On Friday, the IRS issued final regulations governing Section 199A of the tax code. The rule confirms that owners and shareholders of insurance agencies and brokerages organized as pass-through entities are eligible for a tax deduction of up to 20% on “qualified business income”—regardless of taxable income level. The deduction is available for taxable years 2018 through 2025.
The new deduction reduces the top effective tax rate on pass-through income to approximately 29% from 37%. For those in the 24% bracket, it can reduce the rate to as low as 19.2%.
The regulation is a significant government affairs victory for Big “I” member agencies. Since passage of the 2017 tax reform law, the Big “I” has been aggressively advocating before Congress and the Trump Administration to ensure that insurance agencies and brokerages organized as pass-through entities fully benefit from tax reform.
The final regulation is substantially similar to a draft regulation released in August. Under the regulation, owners and shareholders of insurance agencies and brokerages where the owner or shareholder’s annual taxable income does not exceed $315,000 for joint filers and $157,500 for single filers in 2018 can take a 20% deduction on qualified business income.

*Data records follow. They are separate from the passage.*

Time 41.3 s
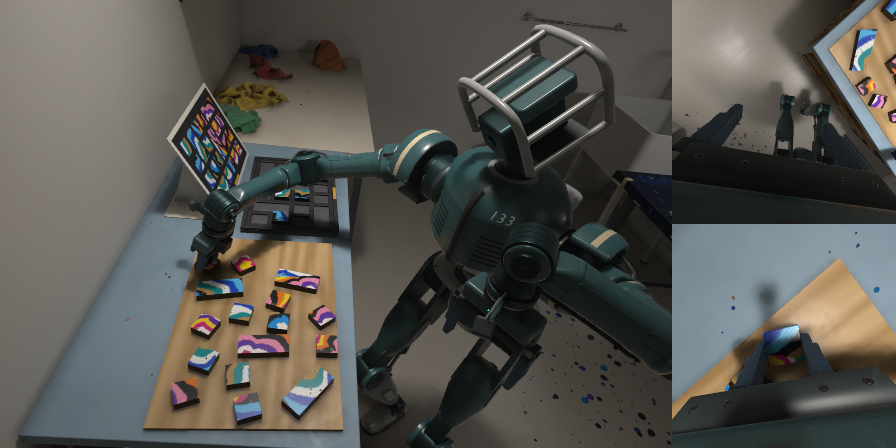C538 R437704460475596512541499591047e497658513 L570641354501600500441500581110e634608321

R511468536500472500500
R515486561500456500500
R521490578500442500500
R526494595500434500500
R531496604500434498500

For insurance agencies and brokerages where the owner or shareholder’s annual taxable income exceeds these levels, the deduction is available for qualified business income derived from the sale and servicing of insurance products. However, the deduction may be limited on income derived from consulting or financial services activities if that non-traditional income exceeds certain de minimis thresholds. Additionally, above these same income levels, the total amount of the deduction cannot exceed 50% of employee W-2 wages, or 25% of W-2 wages plus 2.5% of capital assets, such as tangible property purchased for the business—whichever is greater.
Owners and shareholders of insurance agencies and brokerages organized as pass-through entities can take full advantage of the 20% deduction, no matter their taxable income levels, because the IRS does not consider the sale and servicing of insurance products to be a “specified service trade or business.” Other professions such as doctors, lawyers, accountants, stock brokers and certain consulting and financial advisory activities are a “specified service trade or business” under the regulation.

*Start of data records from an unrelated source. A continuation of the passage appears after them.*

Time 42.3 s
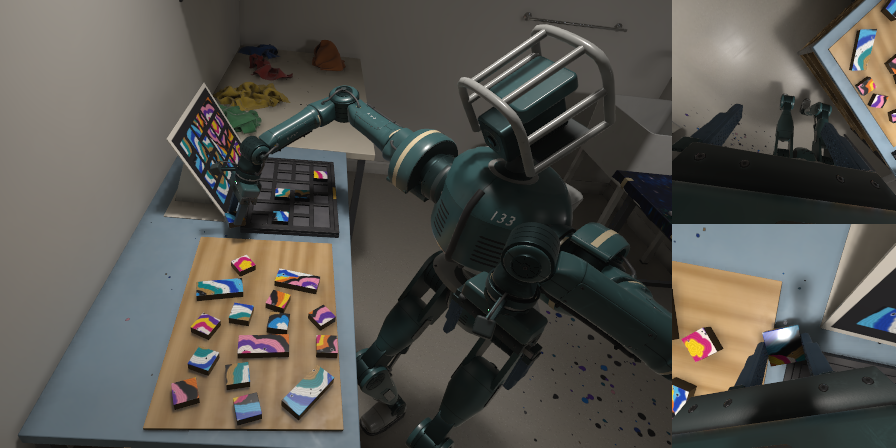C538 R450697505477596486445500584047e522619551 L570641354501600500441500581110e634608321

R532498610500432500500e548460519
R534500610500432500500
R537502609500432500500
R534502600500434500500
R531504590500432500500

Owners and shareholders of “specified service trades and businesses” with annual taxable income between $315,000 and $415,000 (joint) and $157,500 and $207,500 (single) will slowly see the deduction phased out. Those above $415,000 (joint) and $207,500 (single) are prohibited from utilizing the new deduction.
While a major victory Big “I” members, the regulations are complex. The Big “I” encourages members—especially those who derive income from non-traditional activities—to consult a tax professional to determine how the new deduction specifically impacts their businesses.
Jennifer Webb is Big “I” federal government affairs counsel.